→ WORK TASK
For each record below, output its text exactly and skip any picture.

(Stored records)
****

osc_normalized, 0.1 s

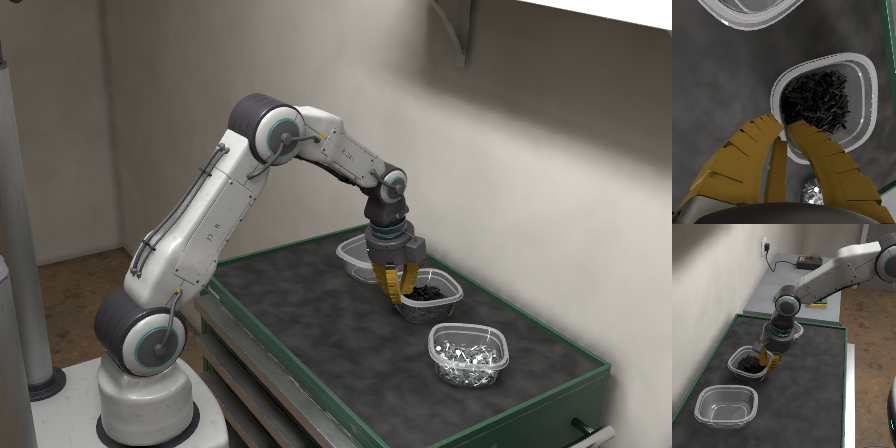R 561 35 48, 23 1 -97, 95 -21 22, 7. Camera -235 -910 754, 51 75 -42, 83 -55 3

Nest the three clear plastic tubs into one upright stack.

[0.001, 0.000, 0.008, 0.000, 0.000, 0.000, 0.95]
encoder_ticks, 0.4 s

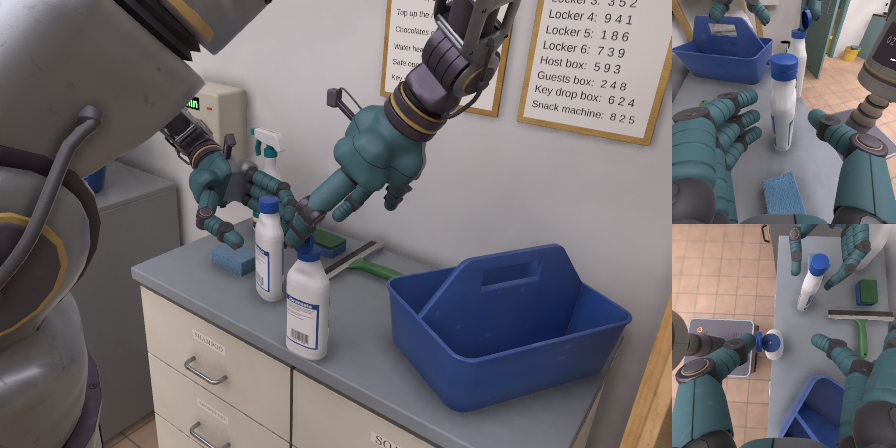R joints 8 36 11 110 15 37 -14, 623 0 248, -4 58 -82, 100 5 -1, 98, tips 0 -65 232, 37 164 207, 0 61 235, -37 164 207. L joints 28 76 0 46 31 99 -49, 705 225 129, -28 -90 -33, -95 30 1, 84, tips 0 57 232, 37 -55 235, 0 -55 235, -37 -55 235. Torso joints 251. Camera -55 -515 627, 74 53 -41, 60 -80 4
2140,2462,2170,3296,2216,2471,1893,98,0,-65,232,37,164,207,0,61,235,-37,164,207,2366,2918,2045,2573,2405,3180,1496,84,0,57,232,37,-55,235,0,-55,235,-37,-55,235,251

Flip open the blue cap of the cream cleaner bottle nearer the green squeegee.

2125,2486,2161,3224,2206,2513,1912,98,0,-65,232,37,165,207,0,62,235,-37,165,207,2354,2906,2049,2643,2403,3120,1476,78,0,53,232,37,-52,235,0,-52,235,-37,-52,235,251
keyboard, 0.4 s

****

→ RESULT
osc_normalized, 0.1 s

R 561 35 48, 23 1 -97, 95 -21 22, 7. Camera -235 -910 754, 51 75 -42, 83 -55 3

Nest the three clear plastic tubs into one upright stack.

[0.001, 0.000, 0.008, 0.000, 0.000, 0.000, 0.95]
encoder_ticks, 0.4 s

R joints 8 36 11 110 15 37 -14, 623 0 248, -4 58 -82, 100 5 -1, 98, tips 0 -65 232, 37 164 207, 0 61 235, -37 164 207. L joints 28 76 0 46 31 99 -49, 705 225 129, -28 -90 -33, -95 30 1, 84, tips 0 57 232, 37 -55 235, 0 -55 235, -37 -55 235. Torso joints 251. Camera -55 -515 627, 74 53 -41, 60 -80 4
2140,2462,2170,3296,2216,2471,1893,98,0,-65,232,37,164,207,0,61,235,-37,164,207,2366,2918,2045,2573,2405,3180,1496,84,0,57,232,37,-55,235,0,-55,235,-37,-55,235,251

Flip open the blue cap of the cream cleaner bottle nearer the green squeegee.

2125,2486,2161,3224,2206,2513,1912,98,0,-65,232,37,165,207,0,62,235,-37,165,207,2354,2906,2049,2643,2403,3120,1476,78,0,53,232,37,-52,235,0,-52,235,-37,-52,235,251
keyboard, 0.4 s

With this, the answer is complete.